Dr. HIPocrisy


Fifth Estate # 279, December, 1976

Dear Dr. Hypocrisy,

My boyfriend just got over a “dose” of Trotskyism. He says he is “safe” to begin relations again, but I’m worried. What do you think?

Livonia Libertarian

Dear L.L.

I get lots of letters like this and it never ceases to amaze me how ignorant many people are of the dangers of social diseases.

Unlike Stalinism, where no recovery is expected anyway, the particular danger of Trotskyism is that very often the initial symptoms (slavish devotion to the theories of corpses, messianic delusions, etc.) will disappear spontaneously, leading its victims to believe they’ve suffered only a brief, mild infection.

With the separation (usually in disgust) from the Trotskyist organization which normally marks the culmination of the disease’s primary stage, it’s not at all rare to hear the victims assert, as your boyfriend has done, that they’re completely cured and that there’s no sign of the infection left in their systems. The ugly truth, though, is that the bacteria has only entered the dormant secondary stage during which it will lie inert for periods of up to several years, causing no apparent symptomatic disruptions.

But when the tertiary stage rolls around, look out For reasons which are not yet completely understood, at some point the bacteria will become reactivated and begin to attack the central nervous system. In short order, victims will begin displaying’ all the symptoms of classical degenerative brain disease; reduced to literal babbling idiots, they’ll be found asserting the need for everything from mass vanguards without the vanguard party to non-authoritarian organizations. And at this point the decline is irreversible—once it enters your bloodstream its all over, you might as well kiss; your mushy brainbox goodbye.

One final note: How insane the victim becomes depends largely on how virulent a strain it is. If it’s a mild, ineffectual variety, like the SWP, some limited recovery is possible, but if you’re infected with one of the newer strains like the Spartacist League—it’s drool city for you.

Dear Dr. Hypocrisy,

There is a biker club that lives down the street in a semi abandoned slaughter house. They wear cow and hog skins for clothing, seldom bathe, and many have twisted features they got from motorcycle accidents while sniffing glue.

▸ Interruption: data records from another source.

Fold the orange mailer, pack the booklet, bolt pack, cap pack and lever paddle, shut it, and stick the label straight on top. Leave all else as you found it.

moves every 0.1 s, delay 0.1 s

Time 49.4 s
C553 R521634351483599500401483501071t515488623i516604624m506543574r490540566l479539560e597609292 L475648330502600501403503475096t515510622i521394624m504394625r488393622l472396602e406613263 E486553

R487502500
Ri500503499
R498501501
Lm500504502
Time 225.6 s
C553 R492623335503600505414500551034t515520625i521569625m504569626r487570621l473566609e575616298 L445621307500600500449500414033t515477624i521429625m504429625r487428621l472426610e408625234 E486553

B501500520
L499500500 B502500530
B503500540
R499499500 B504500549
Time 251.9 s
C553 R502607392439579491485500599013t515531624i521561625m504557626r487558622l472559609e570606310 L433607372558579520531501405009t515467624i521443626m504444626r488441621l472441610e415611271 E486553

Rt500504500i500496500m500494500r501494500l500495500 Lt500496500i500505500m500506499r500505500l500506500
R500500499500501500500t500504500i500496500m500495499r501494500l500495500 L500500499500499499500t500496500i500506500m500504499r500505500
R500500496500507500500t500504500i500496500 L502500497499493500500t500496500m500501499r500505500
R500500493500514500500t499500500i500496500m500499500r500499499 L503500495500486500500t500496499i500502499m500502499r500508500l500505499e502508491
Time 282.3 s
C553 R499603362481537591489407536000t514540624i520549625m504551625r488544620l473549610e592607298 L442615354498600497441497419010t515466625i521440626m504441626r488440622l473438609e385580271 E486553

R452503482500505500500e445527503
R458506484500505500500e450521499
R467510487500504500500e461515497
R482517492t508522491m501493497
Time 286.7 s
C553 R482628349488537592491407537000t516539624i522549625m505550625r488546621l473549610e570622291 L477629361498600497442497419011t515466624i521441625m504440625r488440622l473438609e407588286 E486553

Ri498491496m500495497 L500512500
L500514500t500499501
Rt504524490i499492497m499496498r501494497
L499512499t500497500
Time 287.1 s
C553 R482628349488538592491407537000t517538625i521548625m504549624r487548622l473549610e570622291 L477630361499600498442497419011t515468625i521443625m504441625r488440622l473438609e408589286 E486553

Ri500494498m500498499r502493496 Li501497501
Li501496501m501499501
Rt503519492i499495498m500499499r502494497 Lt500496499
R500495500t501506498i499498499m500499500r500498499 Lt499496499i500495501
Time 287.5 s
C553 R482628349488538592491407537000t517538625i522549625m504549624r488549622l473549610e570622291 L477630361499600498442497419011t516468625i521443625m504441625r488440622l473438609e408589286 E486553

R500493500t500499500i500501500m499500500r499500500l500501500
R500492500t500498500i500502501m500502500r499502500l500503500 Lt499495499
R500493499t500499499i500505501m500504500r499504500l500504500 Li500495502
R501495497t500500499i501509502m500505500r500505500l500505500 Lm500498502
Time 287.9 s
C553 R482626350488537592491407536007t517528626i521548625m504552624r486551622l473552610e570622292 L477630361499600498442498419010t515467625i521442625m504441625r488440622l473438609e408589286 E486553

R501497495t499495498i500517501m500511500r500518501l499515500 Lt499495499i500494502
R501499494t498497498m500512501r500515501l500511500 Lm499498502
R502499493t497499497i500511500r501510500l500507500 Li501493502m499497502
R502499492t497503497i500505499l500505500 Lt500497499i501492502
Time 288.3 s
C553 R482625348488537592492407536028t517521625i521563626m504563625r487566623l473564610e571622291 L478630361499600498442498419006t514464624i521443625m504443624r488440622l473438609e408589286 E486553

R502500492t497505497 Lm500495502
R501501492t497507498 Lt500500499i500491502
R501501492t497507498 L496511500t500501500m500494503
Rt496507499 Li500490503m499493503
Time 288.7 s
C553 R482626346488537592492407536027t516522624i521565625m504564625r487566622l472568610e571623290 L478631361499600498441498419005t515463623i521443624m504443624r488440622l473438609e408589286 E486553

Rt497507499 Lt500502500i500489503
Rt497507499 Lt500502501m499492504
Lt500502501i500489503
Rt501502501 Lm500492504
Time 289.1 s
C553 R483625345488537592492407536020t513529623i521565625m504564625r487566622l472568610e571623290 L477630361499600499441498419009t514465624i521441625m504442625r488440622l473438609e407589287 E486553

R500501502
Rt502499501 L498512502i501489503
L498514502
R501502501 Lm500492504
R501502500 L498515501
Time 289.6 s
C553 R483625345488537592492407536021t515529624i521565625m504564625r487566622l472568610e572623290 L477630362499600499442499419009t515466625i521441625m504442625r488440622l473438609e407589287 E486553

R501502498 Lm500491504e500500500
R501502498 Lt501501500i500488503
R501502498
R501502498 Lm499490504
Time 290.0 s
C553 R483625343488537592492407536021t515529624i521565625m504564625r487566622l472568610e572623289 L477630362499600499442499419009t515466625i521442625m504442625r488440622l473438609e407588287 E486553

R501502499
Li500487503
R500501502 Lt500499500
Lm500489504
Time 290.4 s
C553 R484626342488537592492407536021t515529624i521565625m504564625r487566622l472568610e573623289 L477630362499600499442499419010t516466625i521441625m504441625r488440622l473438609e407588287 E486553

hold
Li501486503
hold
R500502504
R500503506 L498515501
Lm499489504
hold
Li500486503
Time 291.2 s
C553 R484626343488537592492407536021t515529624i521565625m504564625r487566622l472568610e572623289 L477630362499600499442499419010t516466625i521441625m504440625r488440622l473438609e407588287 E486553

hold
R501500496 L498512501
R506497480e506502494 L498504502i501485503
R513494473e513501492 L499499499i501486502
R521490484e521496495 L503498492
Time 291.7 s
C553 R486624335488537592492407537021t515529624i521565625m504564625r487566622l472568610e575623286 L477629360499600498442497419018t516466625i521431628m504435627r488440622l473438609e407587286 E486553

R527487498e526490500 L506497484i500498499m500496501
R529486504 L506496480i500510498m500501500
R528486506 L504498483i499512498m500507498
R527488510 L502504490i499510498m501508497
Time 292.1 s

Their leader, Tire-Head, says that I’m not liberated because I won’t participate in any of their orgies or gang-bangs. From a Reichian point of view, do you think I have excessive character armour?

Flint, Mich.

Dear Star-Gaze,

Merely indulging in sex for compulsive reasons like group acceptance or to prove something is as alienated as refraining from sex out of moral abstraction or fear. On the other hand, should you fall in love with them, why not?